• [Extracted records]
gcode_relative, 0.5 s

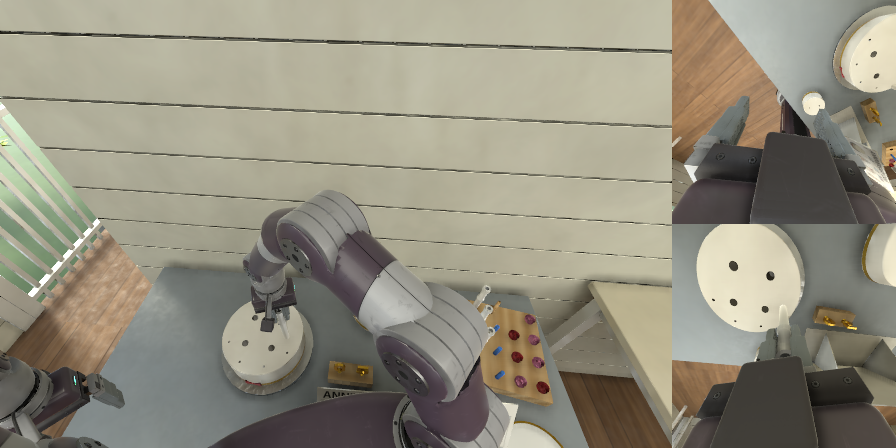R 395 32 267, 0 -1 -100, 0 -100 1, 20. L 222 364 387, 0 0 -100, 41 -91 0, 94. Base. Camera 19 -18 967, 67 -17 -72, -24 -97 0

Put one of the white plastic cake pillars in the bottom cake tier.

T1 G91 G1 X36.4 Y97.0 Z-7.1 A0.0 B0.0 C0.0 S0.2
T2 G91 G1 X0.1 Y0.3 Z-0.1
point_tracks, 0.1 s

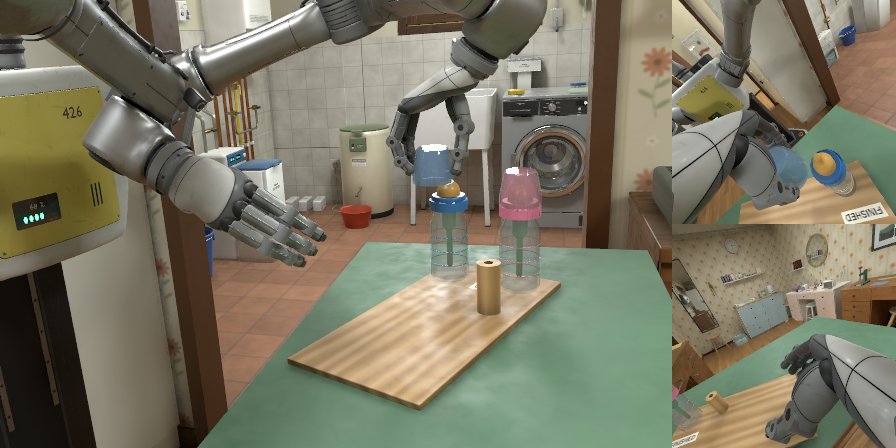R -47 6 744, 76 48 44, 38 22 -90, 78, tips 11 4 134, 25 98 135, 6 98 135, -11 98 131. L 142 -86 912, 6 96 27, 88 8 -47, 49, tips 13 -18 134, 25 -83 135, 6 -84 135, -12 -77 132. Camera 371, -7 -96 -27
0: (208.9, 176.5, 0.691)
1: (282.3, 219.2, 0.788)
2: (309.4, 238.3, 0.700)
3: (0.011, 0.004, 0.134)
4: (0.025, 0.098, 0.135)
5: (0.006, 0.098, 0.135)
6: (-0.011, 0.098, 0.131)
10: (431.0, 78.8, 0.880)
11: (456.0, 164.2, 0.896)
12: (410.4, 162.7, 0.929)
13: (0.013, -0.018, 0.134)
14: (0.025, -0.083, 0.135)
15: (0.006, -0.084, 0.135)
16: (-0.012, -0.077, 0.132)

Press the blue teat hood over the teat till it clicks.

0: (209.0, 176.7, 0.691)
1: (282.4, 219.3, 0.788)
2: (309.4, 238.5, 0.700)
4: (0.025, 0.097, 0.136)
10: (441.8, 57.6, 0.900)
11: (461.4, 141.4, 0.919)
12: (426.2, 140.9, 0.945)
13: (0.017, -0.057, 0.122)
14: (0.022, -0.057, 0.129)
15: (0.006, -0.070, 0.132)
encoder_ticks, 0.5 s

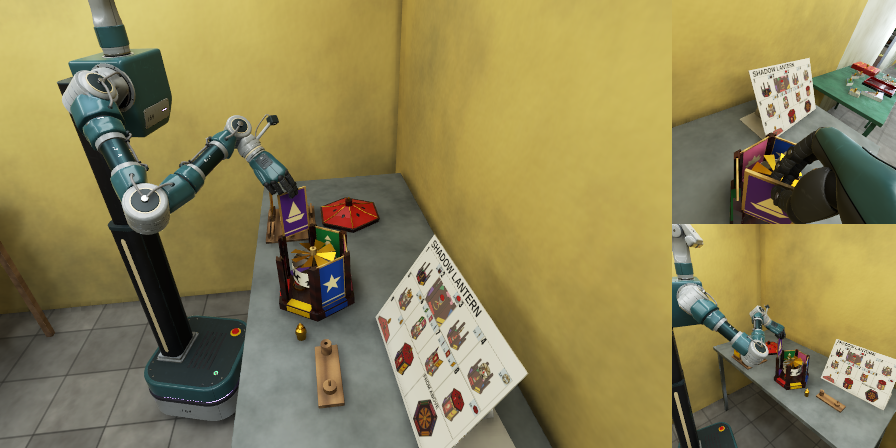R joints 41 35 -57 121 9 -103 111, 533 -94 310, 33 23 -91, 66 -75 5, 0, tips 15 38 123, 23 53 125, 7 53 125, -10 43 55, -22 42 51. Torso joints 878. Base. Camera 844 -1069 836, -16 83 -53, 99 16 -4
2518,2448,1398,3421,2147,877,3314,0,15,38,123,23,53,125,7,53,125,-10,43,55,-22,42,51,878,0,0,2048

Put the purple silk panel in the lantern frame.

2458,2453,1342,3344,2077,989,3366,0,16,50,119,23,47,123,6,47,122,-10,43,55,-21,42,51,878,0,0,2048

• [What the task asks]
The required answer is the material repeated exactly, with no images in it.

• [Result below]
gcode_relative, 0.5 s

R 395 32 267, 0 -1 -100, 0 -100 1, 20. L 222 364 387, 0 0 -100, 41 -91 0, 94. Base. Camera 19 -18 967, 67 -17 -72, -24 -97 0

Put one of the white plastic cake pillars in the bottom cake tier.

T1 G91 G1 X36.4 Y97.0 Z-7.1 A0.0 B0.0 C0.0 S0.2
T2 G91 G1 X0.1 Y0.3 Z-0.1
point_tracks, 0.1 s

R -47 6 744, 76 48 44, 38 22 -90, 78, tips 11 4 134, 25 98 135, 6 98 135, -11 98 131. L 142 -86 912, 6 96 27, 88 8 -47, 49, tips 13 -18 134, 25 -83 135, 6 -84 135, -12 -77 132. Camera 371, -7 -96 -27
0: (208.9, 176.5, 0.691)
1: (282.3, 219.2, 0.788)
2: (309.4, 238.3, 0.700)
3: (0.011, 0.004, 0.134)
4: (0.025, 0.098, 0.135)
5: (0.006, 0.098, 0.135)
6: (-0.011, 0.098, 0.131)
10: (431.0, 78.8, 0.880)
11: (456.0, 164.2, 0.896)
12: (410.4, 162.7, 0.929)
13: (0.013, -0.018, 0.134)
14: (0.025, -0.083, 0.135)
15: (0.006, -0.084, 0.135)
16: (-0.012, -0.077, 0.132)

Press the blue teat hood over the teat till it clicks.

0: (209.0, 176.7, 0.691)
1: (282.4, 219.3, 0.788)
2: (309.4, 238.5, 0.700)
4: (0.025, 0.097, 0.136)
10: (441.8, 57.6, 0.900)
11: (461.4, 141.4, 0.919)
12: (426.2, 140.9, 0.945)
13: (0.017, -0.057, 0.122)
14: (0.022, -0.057, 0.129)
15: (0.006, -0.070, 0.132)
encoder_ticks, 0.5 s

R joints 41 35 -57 121 9 -103 111, 533 -94 310, 33 23 -91, 66 -75 5, 0, tips 15 38 123, 23 53 125, 7 53 125, -10 43 55, -22 42 51. Torso joints 878. Base. Camera 844 -1069 836, -16 83 -53, 99 16 -4
2518,2448,1398,3421,2147,877,3314,0,15,38,123,23,53,125,7,53,125,-10,43,55,-22,42,51,878,0,0,2048

Put the purple silk panel in the lantern frame.

2458,2453,1342,3344,2077,989,3366,0,16,50,119,23,47,123,6,47,122,-10,43,55,-21,42,51,878,0,0,2048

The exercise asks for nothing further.